Story and photos by Spc. Jonathan Montgomery
Third U.S. Army Public Affairs Office
FORT MCPHERSON, Ga., (August 24, 2005) -- Third U.S. Army hosted the commander of the 360th Civil Affairs Brigade (Airborne) Aug. 24 at the Third U.S. Army Headquarters building at Fort McPherson, Ga., as an ongoing installment of Officer Professional Development guest speakers.
Col. Guy Sands-Pingot addressed the topic of "Civil Reconstruction in Afghanistan: Past, Present, and Possible Future Roles for Provincial Reconstruction Teams (PRTs)," to staff principals and other Third U.S. Army officers in attendance.
"We're here to look at the civil reconstruction efforts in Afghanistan, which remains, for the most part, a tribal society four years after intervention (following the 9/11 attacks)," said Sands-Pingot.
PRTs operate in Afghanistan and elsewhere as task-organized civil-military organizations tailored to the regional situation. PRTs coordinate civil and military operations in order to promote the authority and legitimacy of governments at the local, district, and provincial levels.
Afghanistan, in particular, is a place where PRTs are very active, said Sands-Pingot, since Afghans continues to face many challenges toward a strong yet infant democracy. These challenges include such things as competing ethnic groups, a tribal-based society, religious dominance and a lack of central governmental control over the local provinces.

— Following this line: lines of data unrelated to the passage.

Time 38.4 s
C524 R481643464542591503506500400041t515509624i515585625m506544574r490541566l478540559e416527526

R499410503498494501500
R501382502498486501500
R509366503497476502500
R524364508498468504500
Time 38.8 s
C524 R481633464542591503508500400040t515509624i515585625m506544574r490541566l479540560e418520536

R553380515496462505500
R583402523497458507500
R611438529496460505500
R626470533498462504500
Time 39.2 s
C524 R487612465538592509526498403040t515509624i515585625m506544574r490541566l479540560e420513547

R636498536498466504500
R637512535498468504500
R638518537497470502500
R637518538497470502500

The latter challenge, especially, has become a main sticking point for PRTs, said Sands-Pingot.
"We need to take a look through the eyes of the people of Afghanistan. For the most part, they don't see a central government. They really don't feel a central government. That central government does not provide for them the goods, services and protection that we understand in a western, secular concept," he explained. "Afghans neither expect nor demand assistance from "government"'reliance and allegiance is placed in other institutions. So, instead, they search and go back to that which they know, which is tribal allegiance, a society of obligations, based on obligations and religious aspects which control their lives."

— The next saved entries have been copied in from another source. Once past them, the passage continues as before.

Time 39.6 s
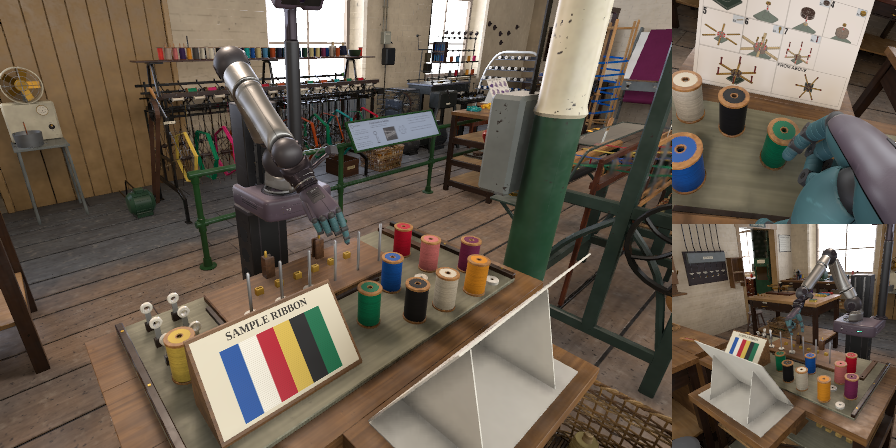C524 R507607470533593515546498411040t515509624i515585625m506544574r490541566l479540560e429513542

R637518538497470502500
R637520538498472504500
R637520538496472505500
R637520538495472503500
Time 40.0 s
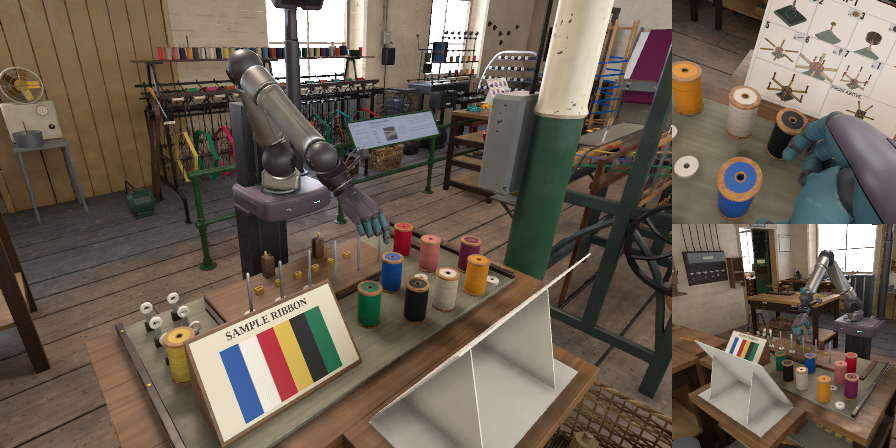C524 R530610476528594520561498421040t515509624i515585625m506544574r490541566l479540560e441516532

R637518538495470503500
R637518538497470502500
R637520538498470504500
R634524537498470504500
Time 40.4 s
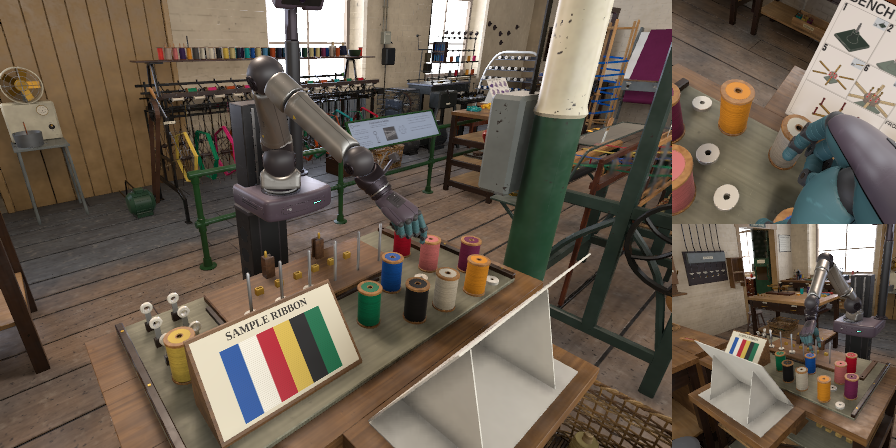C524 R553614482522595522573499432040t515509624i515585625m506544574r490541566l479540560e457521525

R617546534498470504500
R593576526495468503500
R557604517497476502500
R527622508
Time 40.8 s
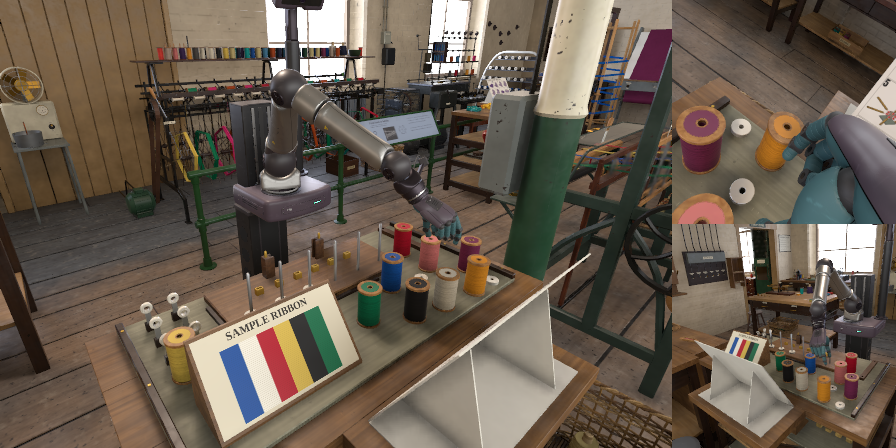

In addition to a lacking central government, other concerns and issues such as opium cultivation and drug smuggling hurt the country's chances at true autonomy, said Sands-Pingot, as does the continued role of warlords who hold back emerging democratic ideals in Afghanistan by filling in the security gap intended for provincial police answerable to a centralized government.
"It's an obligatory type of relationship they (local Afghans) have. He (the warlord) provides a certain amount of security; and they owe an allegiance back to him for providing that security," he explained.
An insufficient police presence, therefore, is another destabilization factor, said Sands-Pingot.
"The people there (in Afghanistan) don't see or feel the presence of their police. They know they have police, but how effective is their police? Can they walk down their streets or their compounds and know their police will be there to protect them?"
In other words, perception is reality, he said.
"People start relying on their police when the police are resourced to look like police," said Sands-Pingot. "Too often, we've seen that the police are walking around in torn sneakers, shoddy uniforms, and carrying old weapons. People don't respect them because they don't look like police and they haven't been trained as police. A lack of trained, paid, and honest police and public safety institutions continue to threaten the overall security of Afghanistan."
Consequently, a renewed insurgency is able to grow and expand where a police force fails to exert its power and protection, said Sands-Pingot.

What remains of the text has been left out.